In NoC-based many-core systems, all the I/O requests are transmitted as on-chip packets, with larger packets bringing a higher on-chip communication overhead. In this section, we compare the on-chip communication overhead while invoking commonly used I/O requests in BlueIO and non-BlueIO systems by recording the number of packets on the NoC. In the NoC [47], the width of all the on-chip packets is 32 bits. The evaluation results are demonstrated in Table 12. Results show that whilst the invoked I/O request is simple, the on-chip communication overhead is similar in all the systems, eg. displaying one pixel via the VGA in a single-core system. When the I/O operations become complicated or the number of CPUs is increased, the on-chip communication overhead in non-BlueIO architecture is significant; in contrast, the BlueIO architecture has a lower on-chip communication overhead, for example, reading 10 bytes data from the SPI flash in 10-core systems.

| I/O Device | I/O Operation                  |         | Number of on-chip Packets<br>(Each Packet: 32-bit) |                           |        |
|------------|--------------------------------|---------|----------------------------------------------------|---------------------------|--------|
|            |                                |         | Non-BlueIO<br>FIFO                                 | Non-BlueIO<br>Round-Robin | BlueIO |
| VGA        | Display 1 Pixel                | 1 CPU   | 6                                                  | 6                         | 3      |
|            |                                | 4 CPUs  | 24                                                 | 33                        | 12     |
|            |                                | 10 CPUs | 60                                                 | 87                        | 30     |
|            | Display 10 Pixels <sup>5</sup> | 1 CPU   | 60                                                 | 60                        | 30     |
|            |                                | 4 CPUs  | 240                                                | 357                       | 120    |
|            |                                | 10 CPUs | 600                                                | 897                       | 300    |
| SPI Flash  | Read 1 Byte                    | 1 CPU   | 12                                                 | 12                        | 4      |
|            |                                | 4 CPUs  | 48                                                 | 57                        | 16     |
|            |                                | 10 CPUs | 120                                                | 237                       | 40     |
|            | Read 10 Bytes                  | 1 CPU   | 120                                                | 120                       | 40     |
|            |                                | 4 CPUs  | 480                                                | 597                       | 160    |
|            |                                | 10 CPUs | 1200                                               | 1497                      | 400    |

Table 12. On-chip Communication Overhead

# 7 RELATED WORK

This section presents the background, related research, and projects on real-time I/O virtualization, followed by corresponding analysis and discussion.

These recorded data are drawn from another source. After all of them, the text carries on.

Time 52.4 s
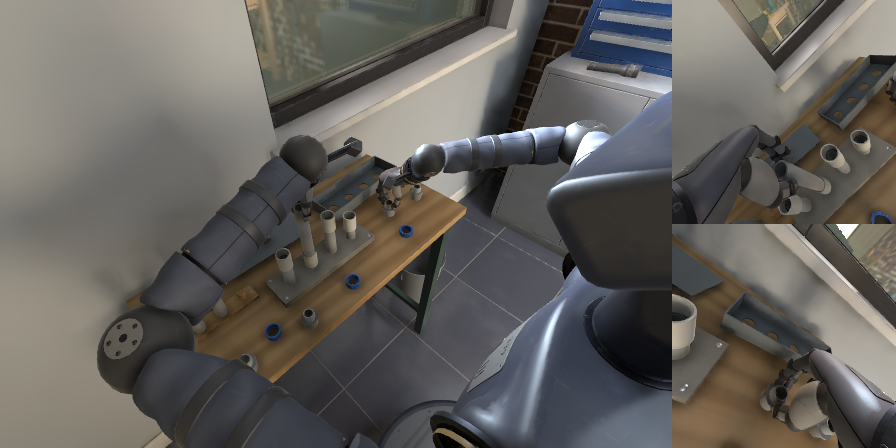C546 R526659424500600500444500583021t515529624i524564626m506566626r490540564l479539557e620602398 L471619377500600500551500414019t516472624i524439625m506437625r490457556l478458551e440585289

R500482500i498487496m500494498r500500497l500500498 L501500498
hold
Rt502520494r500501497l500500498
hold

# 7.1 NoC-based Many-core Systems

Typical NoC based architectures (i.e. Figure 11) that have been implemented in silicon contain integrated devices connected to the edge of the mesh, e.g. Tilera's TILE64[13] and Kalray's MPPA-256[26], as well as I/Os (connected to the mesh).

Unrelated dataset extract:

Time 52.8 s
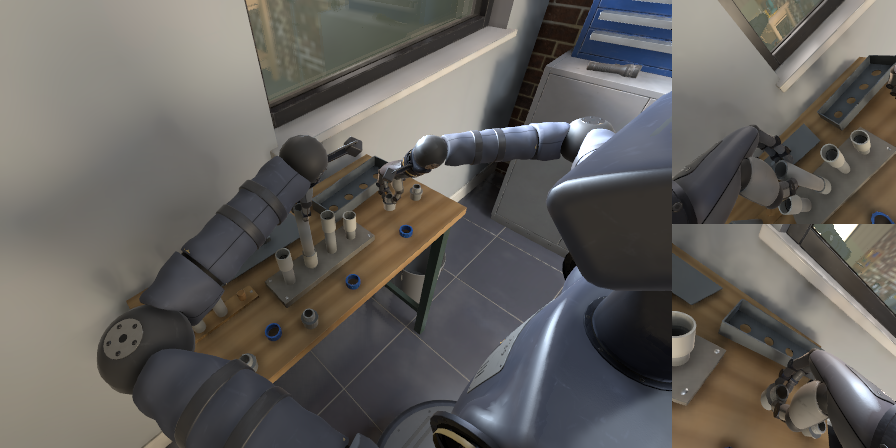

The TILE64 requires CPUs within the mesh to instigate I/O operations, with a shared I/O controller passing the operation to the actual I/O device — hence significant latencies will occur between I/O command instigation and actual I/O occurring, which detracts from timing-accuracy and predictability of I/O operations. The MPPA-256 provides 4 I/O subsystems, with I/O operations instigated by the CPU passed to the Resource Manager (RM) cores within one of these I/O systems depending which device is required. The MPPA-256 RM cores are essentially Linux based CPUs controlling many devices (even though RTEMS [2] can also be used), hence timing accurate and

Z. Jiang et al.



Fig. 11. A Typical Structure of NoC-based Many-Core System (C - Core; R - Router / Arbiter)

predictable control of many external devices connected to the GPIO pins is not possible — also the approach is not resource efficient as a CPU is required for I/O control. Additionally, among these systems, there is no extra I/O virtualization support existed.

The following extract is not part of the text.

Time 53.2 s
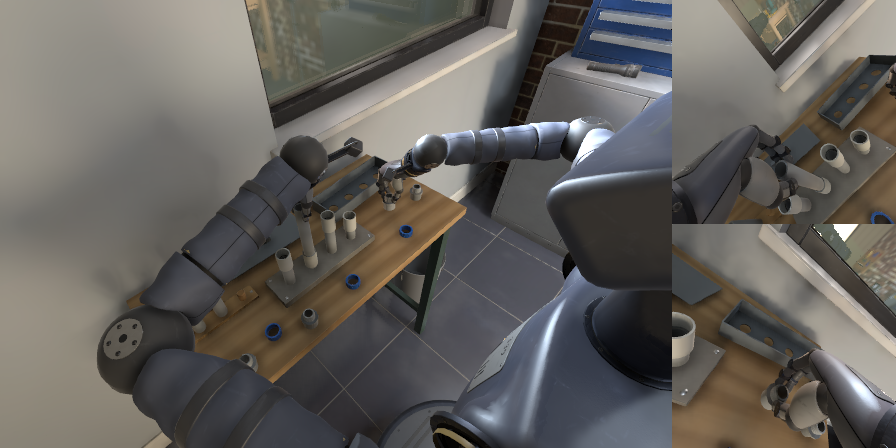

# 7.2 Software I/O Virtualization

Software virtualization can be classified into full virtualization and para-virtualization (see Figure 12, the grey parts are involved in virtualization implementation).



Fig. 12. Classification of Software I/O Virtualization

In full virtualization, in order to maintain the guest OS being unmodified, I/O virtualization is implemented by the VMM in kernel mode. This drives, multiplexes I/O devices, and emulates multiple virtual device interfaces e.g. VMware ESX Server[16], KVM[10] and VirtualBox[15]. I/O requests from guest OS always trap the VMM. Afterwards, the VMM decodes the trapped I/O requests and maps them into physical devices, in order to drive complete I/O operations. This approach requires VMM entirely controlling physical devices, which involves in complicated I/O access path and significant software overhead (see Section 1). Additionally, once a new I/O device added, the VMM (I/O drivers) requires to be also modified and updated. Quest-V designed by Boston University [42] is an optimized full-virtualized multi-kernel, which efficiently reduce the access path of I/O operations. Specifically, Quest-V shares certain driver data structures across sandboxes (VMs), to allow I/O requests and responses to be handled locally. This solution allows any sandbox (VM) to be configured for the corresponding device interrupts, rather than have a dedicated sandbox

to be responsible for all communication with that device. This greatly reduces the communication and control paths necessary for I/O requests from applications in Quest-V. However, the software implementation of Quest-V determines unavoidable significant software overhead. In addition, Quest-V does not have any assist for real-time I/O control (predictable and timing-accurate).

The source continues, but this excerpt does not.